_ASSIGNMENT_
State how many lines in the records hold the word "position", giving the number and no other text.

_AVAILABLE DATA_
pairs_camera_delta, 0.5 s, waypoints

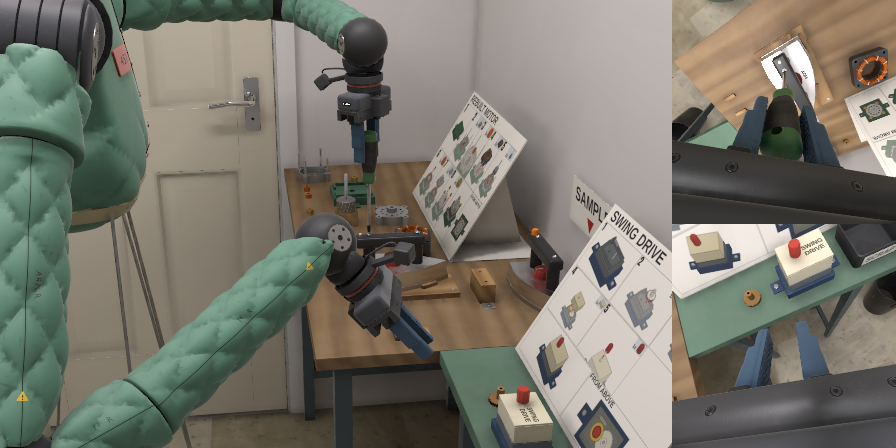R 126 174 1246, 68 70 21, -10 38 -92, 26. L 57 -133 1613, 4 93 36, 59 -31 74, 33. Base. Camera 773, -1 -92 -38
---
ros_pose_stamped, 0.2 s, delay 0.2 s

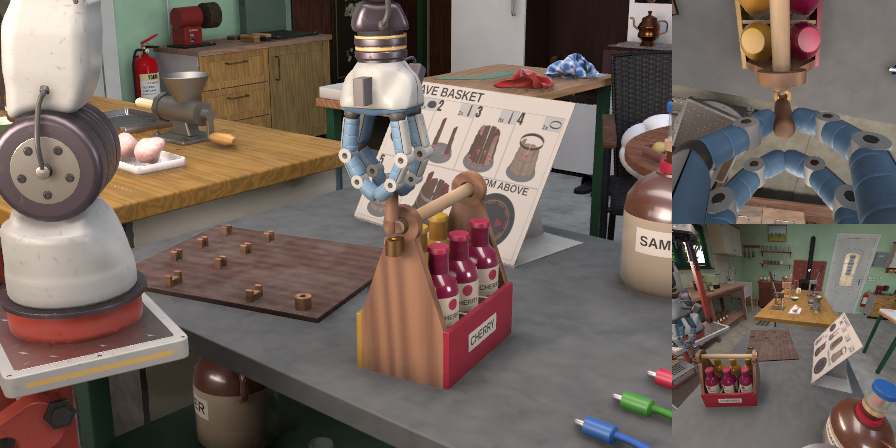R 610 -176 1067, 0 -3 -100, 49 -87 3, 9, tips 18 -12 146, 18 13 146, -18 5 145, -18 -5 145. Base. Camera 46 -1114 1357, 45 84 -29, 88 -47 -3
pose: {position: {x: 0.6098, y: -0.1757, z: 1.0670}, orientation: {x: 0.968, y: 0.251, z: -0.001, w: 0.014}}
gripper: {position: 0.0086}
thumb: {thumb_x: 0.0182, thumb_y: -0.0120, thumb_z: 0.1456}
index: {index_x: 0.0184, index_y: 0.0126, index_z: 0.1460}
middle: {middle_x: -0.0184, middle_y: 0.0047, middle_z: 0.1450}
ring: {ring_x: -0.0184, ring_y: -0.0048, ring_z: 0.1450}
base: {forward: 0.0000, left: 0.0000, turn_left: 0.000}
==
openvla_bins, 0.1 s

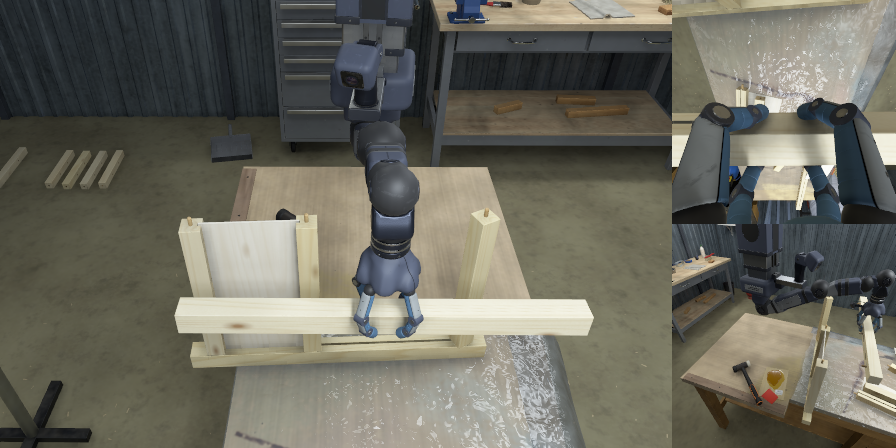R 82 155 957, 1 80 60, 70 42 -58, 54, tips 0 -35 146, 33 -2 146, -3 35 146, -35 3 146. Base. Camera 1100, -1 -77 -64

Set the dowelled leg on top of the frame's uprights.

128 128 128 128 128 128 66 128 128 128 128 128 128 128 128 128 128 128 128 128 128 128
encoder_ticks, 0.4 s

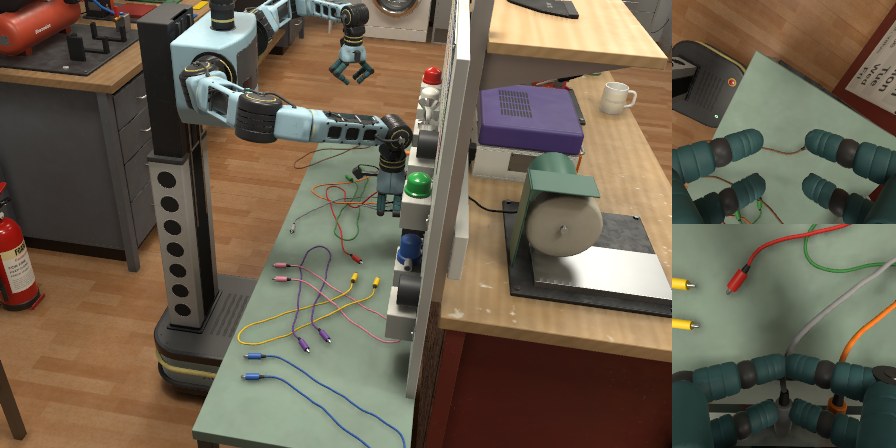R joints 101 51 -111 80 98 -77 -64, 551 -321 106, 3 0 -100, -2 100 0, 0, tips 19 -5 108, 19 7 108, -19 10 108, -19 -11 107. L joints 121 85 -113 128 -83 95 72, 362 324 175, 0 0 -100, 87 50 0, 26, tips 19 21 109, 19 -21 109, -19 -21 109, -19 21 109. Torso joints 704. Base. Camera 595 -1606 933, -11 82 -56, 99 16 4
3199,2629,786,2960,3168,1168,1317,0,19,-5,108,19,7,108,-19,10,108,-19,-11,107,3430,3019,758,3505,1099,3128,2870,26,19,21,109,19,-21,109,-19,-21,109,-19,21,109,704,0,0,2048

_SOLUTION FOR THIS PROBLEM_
2